Três meses após a queda do muro do cemitério da Areia Branca, em Santos, outra parede de um equipamento do gênero parece prestes a ceder, mas dessa vez em Mongaguá. Com rachaduras ao longo de toda extensão e outros problemas relacionados – que vão desde a falta de manutenção até o acúmulo de água parada em vasilhames instalados na área externa – o Cemitério da Igualdade é alvo de críticas de munícipes.
De acordo com um comerciante que preferiu não se identificar, o problema é antigo e parece não ter solução.
“A manutenção só chega no final de outubro, por conta do feriado de Finados. Nos outros meses é tudo um lamaçal cheio de mosquito”, desabafa.
A queixa se justifica. Há pavimentação apenas no trecho inicial da avenida onde está instalado o Cemitério.
A parte lateral e os fundos se transformam em lama em períodos de chuva, como a que atingiu a cidade no dia que a reportagem esteve no local.
Além do mato, vasilhames utilizados em rituais religiosos estão soltos na calçada, acumulando água parada e juntando restos de comida. “De manhã isso está cheio de urubu e não tem quem faça a limpeza”, desabafa outro morador.
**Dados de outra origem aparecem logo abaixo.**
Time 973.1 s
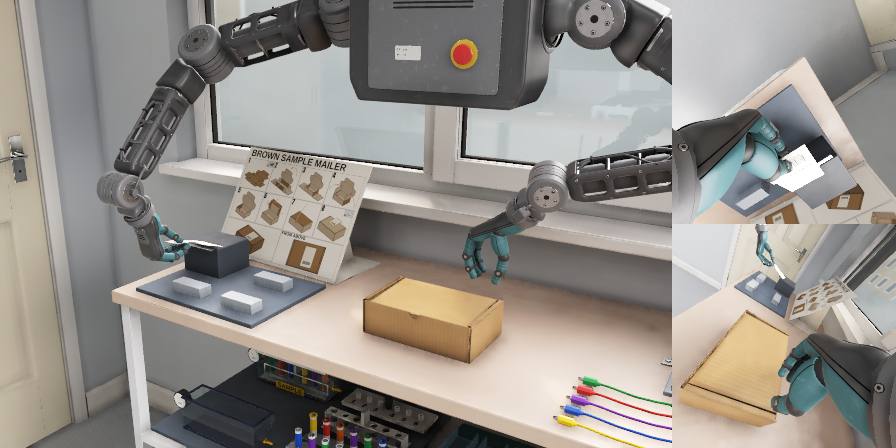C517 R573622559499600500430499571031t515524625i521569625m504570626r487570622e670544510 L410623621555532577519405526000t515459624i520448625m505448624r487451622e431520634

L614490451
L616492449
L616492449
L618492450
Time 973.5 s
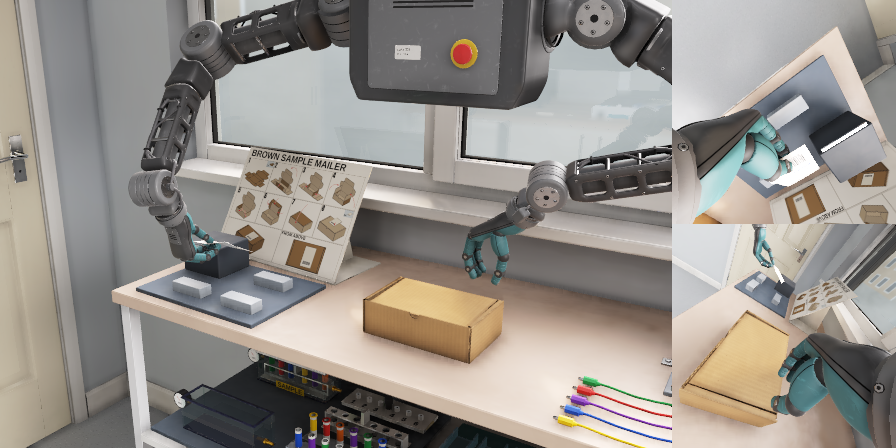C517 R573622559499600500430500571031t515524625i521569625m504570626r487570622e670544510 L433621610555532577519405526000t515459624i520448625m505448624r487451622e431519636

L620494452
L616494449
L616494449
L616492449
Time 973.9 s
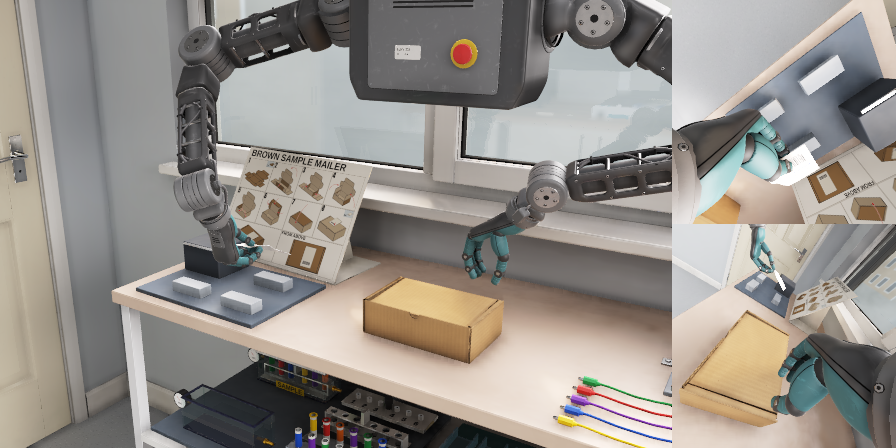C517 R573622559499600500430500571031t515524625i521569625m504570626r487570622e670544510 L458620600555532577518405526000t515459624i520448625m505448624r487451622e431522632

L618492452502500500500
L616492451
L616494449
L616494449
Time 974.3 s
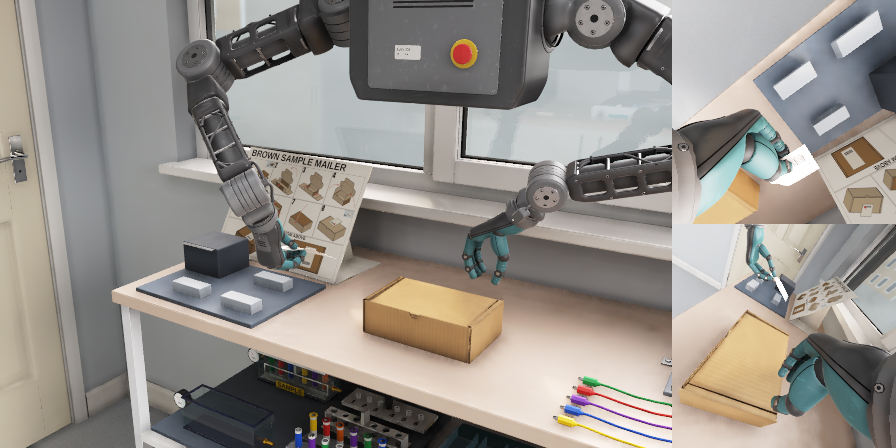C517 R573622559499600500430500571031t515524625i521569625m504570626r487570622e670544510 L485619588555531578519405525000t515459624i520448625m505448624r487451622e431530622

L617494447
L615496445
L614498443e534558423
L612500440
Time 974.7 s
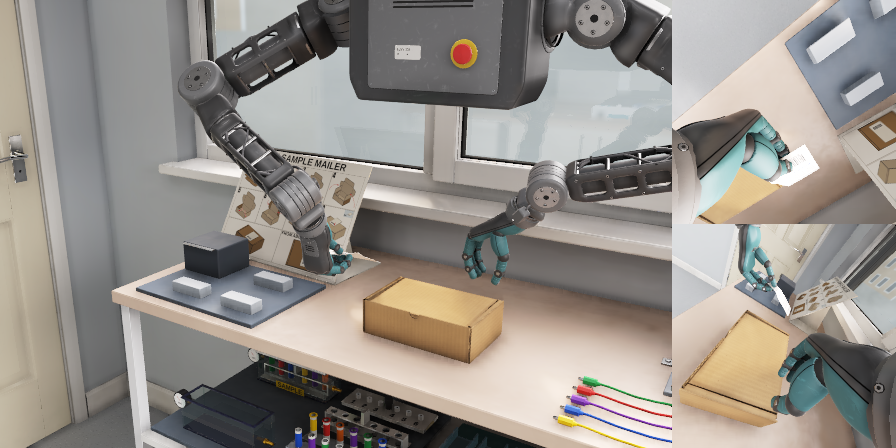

A área onde o cemitério está instalado é ocupada por chalés, pousadas e pequenos comércios, na encosta do morro. No interior do espaço é possível ver materiais para construção, apesar da ausência da movimentação de obras.
Questionada sobre os problemas encontrados, a prefeitura de Mongaguá disse apenas que realizou a manutenção geral no Cemitério da Igualdade em outubro de 2018. Atualmente, o local está em obras para a implantação de 248 campas normais e 20 para obesos. “Também existe o estudo para a implantação de nova capela na área externa e troca de portão”, finaliza o documento, que não esclarece o que será feito em relação aos problemas estruturais da rua.
Areia Branca: obras seguem em Santos
Em Santos, as obras de reconstrução estão sendo realizadas por etapas. Atualmente, são concentradas em cerca de 100 metros do muro (metade) localizado à Rua Tomoichi Kobuchi. Ali já foram executadas fundações com estacas de 1,7 metro de profundidade, vigas baldrames (abaixo do solo) e intermediárias e colocação dos blocos de coroamento (para distribuição da carga dos pilares). O muro, de 4 metros de altura, é erguido com reforço de armação em aço. A fase é de acabamento com reboco, precedido de chapisco para aderência.
A Administração pretende iniciar, na próxima semana, a reconstrução da calçada neste mesmo trecho. A empresa Engeterpa, vencedora de licitação, é a responsável pela obra,, lO investimento é feito a partir de recursos próprios da Prefeitura, no valor de R$ 592.030,88.